WEIR: But you do acknowledge that carbon is not a rare substance --

TYSON: It is everywhere in the universe.

WEIR: And there must be carbon-based life forms out there somewhere?

TYSON: If there's life elsewhere, it is likely based on carbon, not only because carbon is abundant, but it is highly versatile in what kinds of molecules it makes. And if you need the diversity of life is enabled and empowered by the diversity of the molecules carbon can give you.

WEIR: But do you think there's intelligent life out there?

TYSON: I would first start with that question on earth first. You set me up for that. No, so the question is, have aliens visited and just kept going

because there was no sign of intelligent life? We use our -- who defined us as intelligent? We did.

WEIR: We did.

TYSON: OK. So is that some cosmic measure of intelligence? Perhaps not. And so who are we to say?

I'm just saying, it seems to me aliens who visited us, it would be much -- they would manifest more convincingly than fuzzy video. And there's no reason to assume that because you don't know what you're looking at, it equals aliens that visited us from outer space.

[08:55:16] I'm glad the Pentagon was looking at this because if it posed a threat, I want them on top of it right away. And, otherwise -- and the program is closed down. They said, all right, not a threat.

CAMEROTA: Neil DeGrasse Tyson, the book again, "Astrophysics for People in A Hurry."

TYSON: And I don't want to stop people from doing it. Go, keep --

WEIR: Keep looking.

TYSON: Get it. Keep looking. Go.

CAMEROTA: Go after -- get after it.

TYSON: Go. Bring your video cameras and go.

WEIR: There you go.

CAMEROTA: Thank you. Thanks for being here.

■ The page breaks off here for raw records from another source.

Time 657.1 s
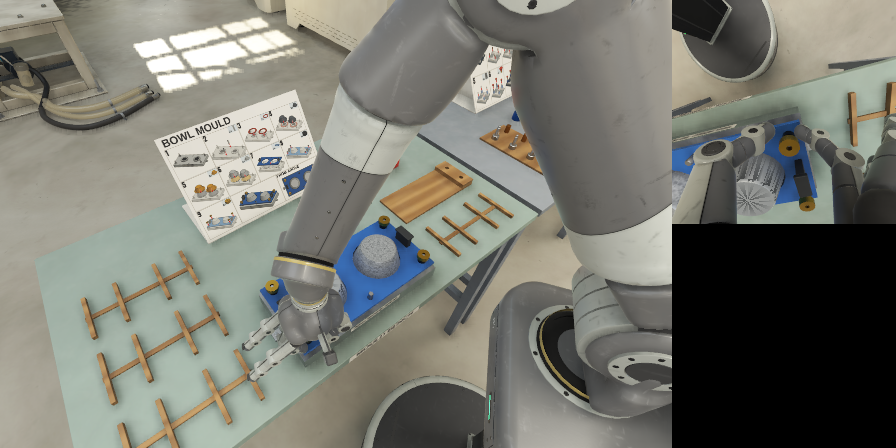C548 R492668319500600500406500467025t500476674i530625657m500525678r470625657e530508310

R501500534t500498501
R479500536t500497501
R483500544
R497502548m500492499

WEIR: We're going to go look for aliens.

TYSON: Go for it.

CAMEROTA: We are.

TYSON: Call me when you got it.

WEIR: (INAUDIBLE) continues with the "Good Stuff," next.

(COMMERCIAL BREAK)

CAMEROTA: OK, time now for "The Good Stuff." Customers at a Michigan restaurant showing they're extra generous around Christmas. That was the case for Mary Lively (ph) who served a table of seven at Theo and Stacey's (ph) Restaurant in Kalamazoo. Mike Tonto Alexander (ph) and his buddies went all in.

(BEGIN VIDEO CLIP)

UNIDENTIFIED MALE: Merry Christmas. UNIDENTIFIED FEMALE: Open it right now?

UNIDENTIFIED MALE: Yes.

UNIDENTIFIED FEMALE: Oh, you're going to take my picture?

[09:00:02] Oh, my God!

(END VIDEO CLIP)

CAMEROTA: OK, so what was in there. They pulled together a $1,000 trip. Lively plans on using the cash to pay bills and buy some gifts for her family. That's the best tip ever.